How Big Data use enables big benefits By Gary LaFever, CEO and General Counsel, Anonos.

  • Monday, 5th October 2020 Posted 4 years ago in by Phil Alsop

Data-driven decision-making is a major part of economic and societal development. How can we go through a journey of improvement if we aren’t sure where we are going, how to get there, or how far along the pathway we are? We need data to make decisions about where to head, the path to follow, and to see how much progress we have made along the way.


The use of data for analysis, gaining insights and making good decisions is critical, not just in business or technological success, but in everything we do. For example, in the current COVID-19 pandemic, we cannot know whether or not the virus is under control if we don’t have adequate testing systems in place. Those testing systems show us how many cases there are and where those cases are, and with this information we can make better decisions about how to tackle the problem.

However, data collection and use is not so simple. Throw in the complications of increasingly prevalent AI processing and the ‘garbage in garbage out’ principle, and the value in collection, use, and analysis of good quality data becomes abundantly clear. So, what’s the problem with just going ahead and doing it?

This issue is multifaceted. Firstly, determining what ‘good quality’ data is, is actually quite hard. With the proliferation of cloud computing, IoT, and social networking, as well as mass media, we are now working within a world of Big Data whether we like it or not.

This world of Big Data runs into big problems. Biases are perpetuated in data sets and spat out through machine learning tools; large data sets can take a long time to process; and undefined data sets can create results that are not useful for the task at hand.

When you add issues such as generalised data sets, masking techniques, and approaches that make data even less accurate, these problems are magnified. Data becomes lower quality, lower utility, and its decision-making power is diminished.

The second aspect of the issue is that we are not always just collecting, using, and analysing data from the environment. Often, (in fact usually) we want data from people. With this, another problem arises: we need to get them to give it to us, and to trust us to do the right thing with it. 

Privacy laws and regulations are in place to create a framework around ethical and unethical approaches to data use. However, these laws are part of a slow and bureaucratic regulatory process, and the development of technology usually far outpaces regulations and what they capture. This leaves a big void in the middle between what technology really does, and what regulations actually cover.
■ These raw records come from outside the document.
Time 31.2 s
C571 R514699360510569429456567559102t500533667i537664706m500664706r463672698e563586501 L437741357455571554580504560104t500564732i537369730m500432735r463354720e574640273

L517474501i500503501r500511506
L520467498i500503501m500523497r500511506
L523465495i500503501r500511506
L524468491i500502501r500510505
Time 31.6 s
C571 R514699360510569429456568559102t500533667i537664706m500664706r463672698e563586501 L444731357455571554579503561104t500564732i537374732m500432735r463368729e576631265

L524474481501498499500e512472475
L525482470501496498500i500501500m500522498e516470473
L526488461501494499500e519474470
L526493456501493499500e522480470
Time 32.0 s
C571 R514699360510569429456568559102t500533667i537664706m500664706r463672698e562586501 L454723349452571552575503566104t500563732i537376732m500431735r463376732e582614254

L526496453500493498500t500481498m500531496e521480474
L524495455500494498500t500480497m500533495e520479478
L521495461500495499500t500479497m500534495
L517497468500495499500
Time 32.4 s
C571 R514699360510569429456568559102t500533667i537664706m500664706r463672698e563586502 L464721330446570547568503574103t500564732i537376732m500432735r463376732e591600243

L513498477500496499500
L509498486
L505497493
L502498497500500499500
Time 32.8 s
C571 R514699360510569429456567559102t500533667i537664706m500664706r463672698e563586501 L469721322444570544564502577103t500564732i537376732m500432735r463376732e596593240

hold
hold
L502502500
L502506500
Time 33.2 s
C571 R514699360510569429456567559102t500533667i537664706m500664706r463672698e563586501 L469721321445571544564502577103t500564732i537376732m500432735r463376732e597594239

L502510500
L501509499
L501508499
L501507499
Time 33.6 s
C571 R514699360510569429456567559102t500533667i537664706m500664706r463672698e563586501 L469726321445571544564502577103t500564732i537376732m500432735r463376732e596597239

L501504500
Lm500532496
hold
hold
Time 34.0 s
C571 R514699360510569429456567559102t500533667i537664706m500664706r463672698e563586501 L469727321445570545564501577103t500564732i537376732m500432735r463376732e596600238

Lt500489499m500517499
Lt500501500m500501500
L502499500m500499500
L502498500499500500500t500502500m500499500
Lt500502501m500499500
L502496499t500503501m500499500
A simple example is shown in the regulation of data privacy with regard to consent. When consenting to observed and inferred data collection through the internet, as well as to AI and machine learning processes being performed on data, on the whole people simply don’t know what they are agreeing to. Technology has moved so fast that regulatory protections simply fail to function adequately in today’s new environment.

Several proponents argue that a solution to this problem could involve shifting the burden of protection to the data controller, through an approach that many people know as ‘legitimate interests’ processing. Instead of making data subjects read long privacy policies and give often-uninformed consent to data collection and use, the data controller should instead have to show that they have a legitimate purpose in using the data.

However, this requires the introduction of effective risk-based controls to mitigate risk to data subjects from a data controller’s use, or else the term ‘legitimate use’ is no more than a subterfuge. Figuring out these issues is critical for maximising the value of data while protecting people’s right to privacy.

The third issue is that even if you can collect good quality data, and people allow you to collect it from them, the real benefit of data comes from actually using it to deliver an outcome. In most cases, using something alone is not going to produce as good of a result as with collaboration. The sharing, combining, and use of data in a broad sense is where the real value and innovation comes in, but once again the data protection hurdle stands in the way.

While numerous techniques for protected data processing exist, many of them are slow, expensive, cumbersome, or simply do not work in higher-risk or distributed data processing environments. For example, protecting data through techniques such as anonymisation looks good on the surface, but it has numerous limitations that organisations keep running into.

Different tools are required to protect data while it is in distributed, shared use for maximum value-gain. For some purposes you need one tool, and for expanded uses you need another. The very real benefits of data are out there but harnessing them in a fundamentally different way that balances privacy and data enablement is the key.

To move forward, a solution is needed that balances fundamental societal benefits and risks to individuals on all sides. Data must be able to be collected and used in a way that protects individual privacy; as well as to be processed in a way that allows quality preservation, and the sharing and combining of data with others.

Data sharing, combining and enriching is where data value, insight, privacy and security meet. Processing using traditional centralised data protection technologies may be too slow and inefficient to obtain digital insights as quickly as needed, and for cutting-edge data use processes, a decentralised data protection solution is necessary.

A decentralised, risk-based data protection approach allows broader and more-valuable data processing to occur, without diminishing the value of the data or at the cost of privacy rights and personal protections.

The tug-of-war between data utility and data protection can be resolved, with the right approach. The solution is the use of technology that is not only able to handle issues with Big Data and complex processing in machine learning and AI environments, but also complies with the GDPR and other evolving global data privacy laws.